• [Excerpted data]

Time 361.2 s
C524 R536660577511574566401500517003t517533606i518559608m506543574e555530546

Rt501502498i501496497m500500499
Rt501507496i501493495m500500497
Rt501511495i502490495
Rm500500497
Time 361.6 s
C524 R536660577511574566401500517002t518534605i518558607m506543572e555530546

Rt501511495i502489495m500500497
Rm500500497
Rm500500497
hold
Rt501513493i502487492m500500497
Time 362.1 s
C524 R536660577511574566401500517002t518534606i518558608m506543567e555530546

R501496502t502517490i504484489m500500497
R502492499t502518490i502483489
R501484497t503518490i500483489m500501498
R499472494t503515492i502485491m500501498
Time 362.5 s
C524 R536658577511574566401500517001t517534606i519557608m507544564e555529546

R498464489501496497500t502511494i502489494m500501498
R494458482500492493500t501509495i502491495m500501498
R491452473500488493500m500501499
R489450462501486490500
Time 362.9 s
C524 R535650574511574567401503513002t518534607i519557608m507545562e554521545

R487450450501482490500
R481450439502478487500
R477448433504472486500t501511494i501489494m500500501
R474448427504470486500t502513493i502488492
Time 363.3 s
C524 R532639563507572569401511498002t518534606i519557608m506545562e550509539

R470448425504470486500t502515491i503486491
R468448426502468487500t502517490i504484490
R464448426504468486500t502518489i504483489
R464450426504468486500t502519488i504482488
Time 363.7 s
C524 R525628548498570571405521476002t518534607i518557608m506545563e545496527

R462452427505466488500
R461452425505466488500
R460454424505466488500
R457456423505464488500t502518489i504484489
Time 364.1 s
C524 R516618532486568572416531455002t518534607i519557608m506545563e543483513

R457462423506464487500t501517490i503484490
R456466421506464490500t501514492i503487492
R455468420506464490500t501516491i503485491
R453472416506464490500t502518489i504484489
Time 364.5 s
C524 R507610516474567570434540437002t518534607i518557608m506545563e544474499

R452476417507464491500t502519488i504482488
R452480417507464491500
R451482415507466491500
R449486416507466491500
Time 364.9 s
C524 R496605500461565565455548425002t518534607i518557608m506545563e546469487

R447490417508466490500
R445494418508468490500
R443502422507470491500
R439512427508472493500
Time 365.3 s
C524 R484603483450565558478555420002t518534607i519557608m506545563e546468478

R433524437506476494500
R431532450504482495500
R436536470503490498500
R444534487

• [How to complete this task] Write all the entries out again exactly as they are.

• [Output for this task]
Time 361.2 s
C524 R536660577511574566401500517003t517533606i518559608m506543574e555530546

Rt501502498i501496497m500500499
Rt501507496i501493495m500500497
Rt501511495i502490495
Rm500500497
Time 361.6 s
C524 R536660577511574566401500517002t518534605i518558607m506543572e555530546

Rt501511495i502489495m500500497
Rm500500497
Rm500500497
hold
Rt501513493i502487492m500500497
Time 362.1 s
C524 R536660577511574566401500517002t518534606i518558608m506543567e555530546

R501496502t502517490i504484489m500500497
R502492499t502518490i502483489
R501484497t503518490i500483489m500501498
R499472494t503515492i502485491m500501498
Time 362.5 s
C524 R536658577511574566401500517001t517534606i519557608m507544564e555529546

R498464489501496497500t502511494i502489494m500501498
R494458482500492493500t501509495i502491495m500501498
R491452473500488493500m500501499
R489450462501486490500
Time 362.9 s
C524 R535650574511574567401503513002t518534607i519557608m507545562e554521545

R487450450501482490500
R481450439502478487500
R477448433504472486500t501511494i501489494m500500501
R474448427504470486500t502513493i502488492
Time 363.3 s
C524 R532639563507572569401511498002t518534606i519557608m506545562e550509539

R470448425504470486500t502515491i503486491
R468448426502468487500t502517490i504484490
R464448426504468486500t502518489i504483489
R464450426504468486500t502519488i504482488
Time 363.7 s
C524 R525628548498570571405521476002t518534607i518557608m506545563e545496527

R462452427505466488500
R461452425505466488500
R460454424505466488500
R457456423505464488500t502518489i504484489
Time 364.1 s
C524 R516618532486568572416531455002t518534607i519557608m506545563e543483513

R457462423506464487500t501517490i503484490
R456466421506464490500t501514492i503487492
R455468420506464490500t501516491i503485491
R453472416506464490500t502518489i504484489
Time 364.5 s
C524 R507610516474567570434540437002t518534607i518557608m506545563e544474499

R452476417507464491500t502519488i504482488
R452480417507464491500
R451482415507466491500
R449486416507466491500
Time 364.9 s
C524 R496605500461565565455548425002t518534607i518557608m506545563e546469487

R447490417508466490500
R445494418508468490500
R443502422507470491500
R439512427508472493500
Time 365.3 s
C524 R484603483450565558478555420002t518534607i519557608m506545563e546468478

R433524437506476494500
R431532450504482495500
R436536470503490498500
R444534487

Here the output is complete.